JL1011E: EPIK-B4: a phase 2, randomized study of metformin (MET) extended release (XR) +/− dapagliflozin (DAPA) to prevent hyperglycemia (HG) in patients (pts) with hormone receptor-positive (HR+), human epidermal growth factor receptor 2-negative (HER2–), PIK3CA-mutated (mut) advanced breast cancer (ABC) treated with alpelisib (ALP) and fulvestrant (FUL)

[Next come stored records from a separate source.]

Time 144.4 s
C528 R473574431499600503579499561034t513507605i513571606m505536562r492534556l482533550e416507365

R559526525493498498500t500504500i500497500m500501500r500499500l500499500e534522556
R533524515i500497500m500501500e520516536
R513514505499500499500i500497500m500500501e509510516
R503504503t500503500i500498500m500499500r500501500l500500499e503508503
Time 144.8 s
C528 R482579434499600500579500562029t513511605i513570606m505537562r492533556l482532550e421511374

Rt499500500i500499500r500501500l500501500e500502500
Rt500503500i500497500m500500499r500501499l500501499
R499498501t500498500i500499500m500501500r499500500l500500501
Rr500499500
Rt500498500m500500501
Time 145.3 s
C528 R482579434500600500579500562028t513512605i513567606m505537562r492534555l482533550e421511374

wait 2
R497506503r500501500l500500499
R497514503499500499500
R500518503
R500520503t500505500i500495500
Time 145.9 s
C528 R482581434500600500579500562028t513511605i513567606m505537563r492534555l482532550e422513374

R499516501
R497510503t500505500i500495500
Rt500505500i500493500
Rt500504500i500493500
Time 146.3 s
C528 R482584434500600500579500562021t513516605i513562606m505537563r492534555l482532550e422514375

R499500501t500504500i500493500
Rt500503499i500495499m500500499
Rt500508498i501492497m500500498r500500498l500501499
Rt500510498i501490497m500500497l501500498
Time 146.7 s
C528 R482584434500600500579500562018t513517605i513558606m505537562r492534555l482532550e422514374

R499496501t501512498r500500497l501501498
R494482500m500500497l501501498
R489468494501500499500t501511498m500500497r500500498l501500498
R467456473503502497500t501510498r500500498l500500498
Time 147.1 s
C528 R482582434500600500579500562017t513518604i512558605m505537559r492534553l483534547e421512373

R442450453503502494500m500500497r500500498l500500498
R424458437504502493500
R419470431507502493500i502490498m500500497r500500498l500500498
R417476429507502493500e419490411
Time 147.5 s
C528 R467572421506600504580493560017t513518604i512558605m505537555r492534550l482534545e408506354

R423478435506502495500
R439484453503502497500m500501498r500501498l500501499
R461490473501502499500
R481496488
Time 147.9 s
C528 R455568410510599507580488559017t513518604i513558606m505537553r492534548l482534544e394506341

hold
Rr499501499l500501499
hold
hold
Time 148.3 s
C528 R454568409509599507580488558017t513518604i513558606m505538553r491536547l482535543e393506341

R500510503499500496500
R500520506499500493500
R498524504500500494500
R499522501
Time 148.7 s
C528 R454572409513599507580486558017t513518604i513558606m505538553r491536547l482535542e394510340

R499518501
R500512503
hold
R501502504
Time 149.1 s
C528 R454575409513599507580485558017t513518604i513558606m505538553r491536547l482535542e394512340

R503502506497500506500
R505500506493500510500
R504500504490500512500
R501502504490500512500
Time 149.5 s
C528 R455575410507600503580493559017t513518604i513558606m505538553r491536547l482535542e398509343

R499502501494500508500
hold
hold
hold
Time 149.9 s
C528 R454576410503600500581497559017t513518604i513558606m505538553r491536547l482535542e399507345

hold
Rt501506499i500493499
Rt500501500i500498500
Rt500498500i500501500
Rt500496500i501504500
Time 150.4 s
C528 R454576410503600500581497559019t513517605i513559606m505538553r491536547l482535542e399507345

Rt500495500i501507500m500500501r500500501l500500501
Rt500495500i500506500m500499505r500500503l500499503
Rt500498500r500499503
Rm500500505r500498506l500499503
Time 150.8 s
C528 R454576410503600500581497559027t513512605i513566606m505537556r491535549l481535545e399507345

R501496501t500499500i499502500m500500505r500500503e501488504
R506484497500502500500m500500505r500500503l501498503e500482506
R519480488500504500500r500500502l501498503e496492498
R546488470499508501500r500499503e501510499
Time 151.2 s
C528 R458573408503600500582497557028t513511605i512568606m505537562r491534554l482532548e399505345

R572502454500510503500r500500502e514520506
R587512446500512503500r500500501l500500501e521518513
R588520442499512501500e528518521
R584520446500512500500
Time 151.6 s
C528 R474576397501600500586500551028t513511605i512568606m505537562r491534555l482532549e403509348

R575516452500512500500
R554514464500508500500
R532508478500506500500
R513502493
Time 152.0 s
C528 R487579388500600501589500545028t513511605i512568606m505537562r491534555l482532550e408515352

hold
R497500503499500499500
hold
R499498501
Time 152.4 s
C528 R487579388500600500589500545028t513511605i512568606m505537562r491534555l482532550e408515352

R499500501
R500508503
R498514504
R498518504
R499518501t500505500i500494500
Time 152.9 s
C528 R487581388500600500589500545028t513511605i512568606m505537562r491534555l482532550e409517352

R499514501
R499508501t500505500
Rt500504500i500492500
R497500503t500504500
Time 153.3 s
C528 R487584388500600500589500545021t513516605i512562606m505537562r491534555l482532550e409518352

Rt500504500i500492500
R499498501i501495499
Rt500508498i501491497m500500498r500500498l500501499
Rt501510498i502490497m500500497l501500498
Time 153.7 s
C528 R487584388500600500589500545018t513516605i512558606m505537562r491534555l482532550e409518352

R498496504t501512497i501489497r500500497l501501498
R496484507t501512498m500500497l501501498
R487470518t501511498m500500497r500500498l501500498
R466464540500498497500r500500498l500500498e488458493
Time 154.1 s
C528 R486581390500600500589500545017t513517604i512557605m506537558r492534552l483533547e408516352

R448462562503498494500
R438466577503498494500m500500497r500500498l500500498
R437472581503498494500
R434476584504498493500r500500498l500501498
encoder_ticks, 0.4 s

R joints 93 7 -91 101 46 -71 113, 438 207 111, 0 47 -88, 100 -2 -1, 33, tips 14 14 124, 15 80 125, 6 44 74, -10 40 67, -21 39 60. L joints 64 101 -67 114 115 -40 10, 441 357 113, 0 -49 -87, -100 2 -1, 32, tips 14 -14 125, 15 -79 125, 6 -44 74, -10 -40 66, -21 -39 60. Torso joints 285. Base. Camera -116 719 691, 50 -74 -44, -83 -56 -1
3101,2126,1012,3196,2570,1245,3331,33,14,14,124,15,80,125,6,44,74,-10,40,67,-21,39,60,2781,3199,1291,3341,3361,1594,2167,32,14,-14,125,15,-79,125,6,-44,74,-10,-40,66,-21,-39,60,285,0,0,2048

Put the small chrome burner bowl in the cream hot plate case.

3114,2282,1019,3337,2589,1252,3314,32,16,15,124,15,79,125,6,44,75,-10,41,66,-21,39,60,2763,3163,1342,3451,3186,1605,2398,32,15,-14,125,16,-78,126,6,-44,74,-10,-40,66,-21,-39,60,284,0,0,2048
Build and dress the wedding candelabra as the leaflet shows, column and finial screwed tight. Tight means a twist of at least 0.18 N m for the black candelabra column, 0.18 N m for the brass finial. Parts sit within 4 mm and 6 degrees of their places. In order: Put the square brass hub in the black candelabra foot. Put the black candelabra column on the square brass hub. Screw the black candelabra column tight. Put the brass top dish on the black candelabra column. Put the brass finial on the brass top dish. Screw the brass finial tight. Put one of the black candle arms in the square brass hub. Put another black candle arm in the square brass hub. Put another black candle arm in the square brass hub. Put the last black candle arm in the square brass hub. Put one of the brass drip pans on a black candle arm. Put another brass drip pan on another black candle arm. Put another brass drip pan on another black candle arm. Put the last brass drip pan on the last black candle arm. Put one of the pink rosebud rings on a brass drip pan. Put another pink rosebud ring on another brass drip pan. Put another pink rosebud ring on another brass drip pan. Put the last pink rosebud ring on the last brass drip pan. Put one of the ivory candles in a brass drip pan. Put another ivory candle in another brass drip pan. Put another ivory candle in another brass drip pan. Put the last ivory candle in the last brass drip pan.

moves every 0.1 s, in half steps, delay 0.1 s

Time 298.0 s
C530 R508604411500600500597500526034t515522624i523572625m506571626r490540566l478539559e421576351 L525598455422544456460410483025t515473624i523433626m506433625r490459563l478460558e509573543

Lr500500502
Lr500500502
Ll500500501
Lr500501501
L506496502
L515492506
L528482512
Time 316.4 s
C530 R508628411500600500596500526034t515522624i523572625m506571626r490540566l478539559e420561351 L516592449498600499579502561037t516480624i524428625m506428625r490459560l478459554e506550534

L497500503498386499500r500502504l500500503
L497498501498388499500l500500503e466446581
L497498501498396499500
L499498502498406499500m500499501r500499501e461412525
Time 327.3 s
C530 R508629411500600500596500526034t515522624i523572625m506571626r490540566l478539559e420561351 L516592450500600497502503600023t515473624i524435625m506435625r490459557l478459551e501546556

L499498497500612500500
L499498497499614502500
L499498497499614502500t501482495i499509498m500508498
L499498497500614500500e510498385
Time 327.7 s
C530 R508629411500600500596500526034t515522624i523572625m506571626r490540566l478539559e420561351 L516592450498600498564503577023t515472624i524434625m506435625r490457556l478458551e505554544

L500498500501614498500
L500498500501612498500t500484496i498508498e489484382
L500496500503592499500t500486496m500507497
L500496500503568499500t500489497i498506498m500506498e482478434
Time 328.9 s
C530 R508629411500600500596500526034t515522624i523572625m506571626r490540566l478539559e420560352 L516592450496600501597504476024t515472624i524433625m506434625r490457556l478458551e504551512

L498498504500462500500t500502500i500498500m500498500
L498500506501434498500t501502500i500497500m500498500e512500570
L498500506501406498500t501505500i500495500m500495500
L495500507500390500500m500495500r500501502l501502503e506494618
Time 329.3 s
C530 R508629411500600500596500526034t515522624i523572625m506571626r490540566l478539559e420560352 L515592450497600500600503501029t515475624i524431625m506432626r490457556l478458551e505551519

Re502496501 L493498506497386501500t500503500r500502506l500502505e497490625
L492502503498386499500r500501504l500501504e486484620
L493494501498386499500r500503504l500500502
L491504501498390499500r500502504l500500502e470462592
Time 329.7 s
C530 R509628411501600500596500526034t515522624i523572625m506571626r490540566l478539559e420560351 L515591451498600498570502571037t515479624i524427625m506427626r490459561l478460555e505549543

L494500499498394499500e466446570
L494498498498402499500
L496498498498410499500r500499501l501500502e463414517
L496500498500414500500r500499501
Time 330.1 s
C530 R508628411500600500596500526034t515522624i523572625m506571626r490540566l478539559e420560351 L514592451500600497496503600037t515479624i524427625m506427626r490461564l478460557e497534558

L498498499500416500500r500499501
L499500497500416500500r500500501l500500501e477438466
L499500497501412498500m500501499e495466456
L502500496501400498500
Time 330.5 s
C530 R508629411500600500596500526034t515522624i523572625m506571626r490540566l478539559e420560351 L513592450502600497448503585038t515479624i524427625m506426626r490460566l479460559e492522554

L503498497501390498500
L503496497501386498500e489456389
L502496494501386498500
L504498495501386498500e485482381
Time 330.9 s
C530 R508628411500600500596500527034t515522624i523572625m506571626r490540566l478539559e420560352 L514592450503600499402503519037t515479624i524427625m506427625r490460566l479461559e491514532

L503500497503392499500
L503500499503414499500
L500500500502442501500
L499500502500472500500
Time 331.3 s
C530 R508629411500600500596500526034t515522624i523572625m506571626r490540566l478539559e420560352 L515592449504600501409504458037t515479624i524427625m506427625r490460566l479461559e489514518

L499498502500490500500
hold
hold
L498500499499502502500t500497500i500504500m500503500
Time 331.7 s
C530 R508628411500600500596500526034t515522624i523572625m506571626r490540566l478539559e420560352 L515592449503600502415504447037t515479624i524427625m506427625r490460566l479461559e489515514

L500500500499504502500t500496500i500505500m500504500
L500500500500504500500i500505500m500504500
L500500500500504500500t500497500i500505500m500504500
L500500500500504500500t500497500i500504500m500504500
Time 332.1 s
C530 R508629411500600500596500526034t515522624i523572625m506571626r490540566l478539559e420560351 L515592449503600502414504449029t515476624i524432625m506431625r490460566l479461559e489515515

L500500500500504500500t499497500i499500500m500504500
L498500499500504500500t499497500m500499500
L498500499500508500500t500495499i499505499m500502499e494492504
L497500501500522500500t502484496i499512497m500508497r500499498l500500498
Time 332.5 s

Medical Liaison Novartis Newtown, Pennsylvania, United States
Background: ALP (α-selective PI3K inhibitor and degrader) is approved with FUL for pts with PIK3CA‑mut HR+, HER2− ABC. HG is a known on-target effect of PI3K inhibition, manageable with oral anti-HG agents such as MET and dose interruptions/modifications of ALP and reversible upon discontinuation of ALP. Although HG management guidelines were refined throughout the SOLAR-1 and BYLieve studies evaluating ALP + FUL/letrozole, there remains a need for optimized strategies beyond initial MET therapy that offers earlier and more sustained improvement of HG, particularly for pts at an increased risk for severe HG. In preclinical models, the addition of a SGLT2 inhibitor to ALP (+/− MET) reduced HG while maintaining ALP efficacy. The aim of this study is to evaluate the safety and efficacy of prophylactic MET XR +/− the SGLT2 inhibitor DAPA in reducing severe HG in pts with PIK3CA‑mut HR+, HER2− ABC on ALP + FUL with an increased risk for severe HG (grade ≥3) on ALP.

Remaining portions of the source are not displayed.